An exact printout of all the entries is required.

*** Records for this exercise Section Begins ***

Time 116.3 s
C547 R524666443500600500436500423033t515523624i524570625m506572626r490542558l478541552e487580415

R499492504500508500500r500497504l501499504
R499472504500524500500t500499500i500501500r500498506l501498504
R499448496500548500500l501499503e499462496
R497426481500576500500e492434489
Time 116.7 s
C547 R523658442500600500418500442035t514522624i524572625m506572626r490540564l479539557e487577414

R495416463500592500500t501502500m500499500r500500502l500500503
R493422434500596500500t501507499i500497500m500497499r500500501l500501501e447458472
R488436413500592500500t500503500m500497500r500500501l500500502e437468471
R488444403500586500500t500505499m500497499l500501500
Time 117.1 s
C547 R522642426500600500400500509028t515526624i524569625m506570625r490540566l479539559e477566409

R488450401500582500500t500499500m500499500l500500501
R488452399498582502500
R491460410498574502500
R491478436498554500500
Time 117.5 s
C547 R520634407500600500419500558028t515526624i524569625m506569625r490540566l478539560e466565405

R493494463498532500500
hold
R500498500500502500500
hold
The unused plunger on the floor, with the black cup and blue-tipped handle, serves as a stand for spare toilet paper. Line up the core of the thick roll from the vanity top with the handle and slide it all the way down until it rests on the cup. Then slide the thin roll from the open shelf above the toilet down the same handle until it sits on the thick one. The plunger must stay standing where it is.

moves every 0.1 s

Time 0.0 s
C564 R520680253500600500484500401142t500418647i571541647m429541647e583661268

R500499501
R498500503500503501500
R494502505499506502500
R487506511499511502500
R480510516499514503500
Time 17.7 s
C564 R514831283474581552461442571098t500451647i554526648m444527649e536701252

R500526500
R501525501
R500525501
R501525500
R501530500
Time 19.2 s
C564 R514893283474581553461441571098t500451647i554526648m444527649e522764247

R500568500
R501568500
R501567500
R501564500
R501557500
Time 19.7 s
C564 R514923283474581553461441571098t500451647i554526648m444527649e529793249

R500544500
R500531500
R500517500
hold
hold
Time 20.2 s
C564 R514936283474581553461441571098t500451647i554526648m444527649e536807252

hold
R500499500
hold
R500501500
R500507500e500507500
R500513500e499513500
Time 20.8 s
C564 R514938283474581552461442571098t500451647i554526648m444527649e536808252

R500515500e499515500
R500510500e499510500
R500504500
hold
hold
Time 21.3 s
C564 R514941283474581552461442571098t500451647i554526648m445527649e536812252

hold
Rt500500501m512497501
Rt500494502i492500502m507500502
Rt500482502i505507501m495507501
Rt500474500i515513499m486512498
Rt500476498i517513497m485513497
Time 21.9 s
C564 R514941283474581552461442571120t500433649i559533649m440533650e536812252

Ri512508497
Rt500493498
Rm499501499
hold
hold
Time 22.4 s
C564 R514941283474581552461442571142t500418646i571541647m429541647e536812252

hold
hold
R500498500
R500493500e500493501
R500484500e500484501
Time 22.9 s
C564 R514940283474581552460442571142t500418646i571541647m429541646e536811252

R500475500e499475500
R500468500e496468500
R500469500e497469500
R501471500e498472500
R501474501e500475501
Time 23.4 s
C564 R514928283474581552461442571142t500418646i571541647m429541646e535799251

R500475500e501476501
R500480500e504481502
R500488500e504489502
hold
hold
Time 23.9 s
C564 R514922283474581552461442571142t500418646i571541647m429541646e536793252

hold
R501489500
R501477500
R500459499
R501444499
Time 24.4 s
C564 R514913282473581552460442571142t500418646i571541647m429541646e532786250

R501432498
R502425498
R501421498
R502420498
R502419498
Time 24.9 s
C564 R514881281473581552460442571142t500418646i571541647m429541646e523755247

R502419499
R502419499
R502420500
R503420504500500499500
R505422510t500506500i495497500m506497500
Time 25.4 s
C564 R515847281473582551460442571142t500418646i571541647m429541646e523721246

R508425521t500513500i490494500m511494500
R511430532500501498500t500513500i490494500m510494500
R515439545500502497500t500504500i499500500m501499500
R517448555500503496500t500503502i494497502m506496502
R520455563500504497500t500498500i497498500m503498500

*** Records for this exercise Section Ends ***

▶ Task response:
Time 116.3 s
C547 R524666443500600500436500423033t515523624i524570625m506572626r490542558l478541552e487580415

R499492504500508500500r500497504l501499504
R499472504500524500500t500499500i500501500r500498506l501498504
R499448496500548500500l501499503e499462496
R497426481500576500500e492434489
Time 116.7 s
C547 R523658442500600500418500442035t514522624i524572625m506572626r490540564l479539557e487577414

R495416463500592500500t501502500m500499500r500500502l500500503
R493422434500596500500t501507499i500497500m500497499r500500501l500501501e447458472
R488436413500592500500t500503500m500497500r500500501l500500502e437468471
R488444403500586500500t500505499m500497499l500501500
Time 117.1 s
C547 R522642426500600500400500509028t515526624i524569625m506570625r490540566l479539559e477566409

R488450401500582500500t500499500m500499500l500500501
R488452399498582502500
R491460410498574502500
R491478436498554500500
Time 117.5 s
C547 R520634407500600500419500558028t515526624i524569625m506569625r490540566l478539560e466565405

R493494463498532500500
hold
R500498500500502500500
hold
The unused plunger on the floor, with the black cup and blue-tipped handle, serves as a stand for spare toilet paper. Line up the core of the thick roll from the vanity top with the handle and slide it all the way down until it rests on the cup. Then slide the thin roll from the open shelf above the toilet down the same handle until it sits on the thick one. The plunger must stay standing where it is.

moves every 0.1 s

Time 0.0 s
C564 R520680253500600500484500401142t500418647i571541647m429541647e583661268

R500499501
R498500503500503501500
R494502505499506502500
R487506511499511502500
R480510516499514503500
Time 17.7 s
C564 R514831283474581552461442571098t500451647i554526648m444527649e536701252

R500526500
R501525501
R500525501
R501525500
R501530500
Time 19.2 s
C564 R514893283474581553461441571098t500451647i554526648m444527649e522764247

R500568500
R501568500
R501567500
R501564500
R501557500
Time 19.7 s
C564 R514923283474581553461441571098t500451647i554526648m444527649e529793249

R500544500
R500531500
R500517500
hold
hold
Time 20.2 s
C564 R514936283474581553461441571098t500451647i554526648m444527649e536807252

hold
R500499500
hold
R500501500
R500507500e500507500
R500513500e499513500
Time 20.8 s
C564 R514938283474581552461442571098t500451647i554526648m444527649e536808252

R500515500e499515500
R500510500e499510500
R500504500
hold
hold
Time 21.3 s
C564 R514941283474581552461442571098t500451647i554526648m445527649e536812252

hold
Rt500500501m512497501
Rt500494502i492500502m507500502
Rt500482502i505507501m495507501
Rt500474500i515513499m486512498
Rt500476498i517513497m485513497
Time 21.9 s
C564 R514941283474581552461442571120t500433649i559533649m440533650e536812252

Ri512508497
Rt500493498
Rm499501499
hold
hold
Time 22.4 s
C564 R514941283474581552461442571142t500418646i571541647m429541647e536812252

hold
hold
R500498500
R500493500e500493501
R500484500e500484501
Time 22.9 s
C564 R514940283474581552460442571142t500418646i571541647m429541646e536811252

R500475500e499475500
R500468500e496468500
R500469500e497469500
R501471500e498472500
R501474501e500475501
Time 23.4 s
C564 R514928283474581552461442571142t500418646i571541647m429541646e535799251

R500475500e501476501
R500480500e504481502
R500488500e504489502
hold
hold
Time 23.9 s
C564 R514922283474581552461442571142t500418646i571541647m429541646e536793252

hold
R501489500
R501477500
R500459499
R501444499
Time 24.4 s
C564 R514913282473581552460442571142t500418646i571541647m429541646e532786250

R501432498
R502425498
R501421498
R502420498
R502419498
Time 24.9 s
C564 R514881281473581552460442571142t500418646i571541647m429541646e523755247

R502419499
R502419499
R502420500
R503420504500500499500
R505422510t500506500i495497500m506497500
Time 25.4 s
C564 R515847281473582551460442571142t500418646i571541647m429541646e523721246

R508425521t500513500i490494500m511494500
R511430532500501498500t500513500i490494500m510494500
R515439545500502497500t500504500i499500500m501499500
R517448555500503496500t500503502i494497502m506496502
R520455563500504497500t500498500i497498500m503498500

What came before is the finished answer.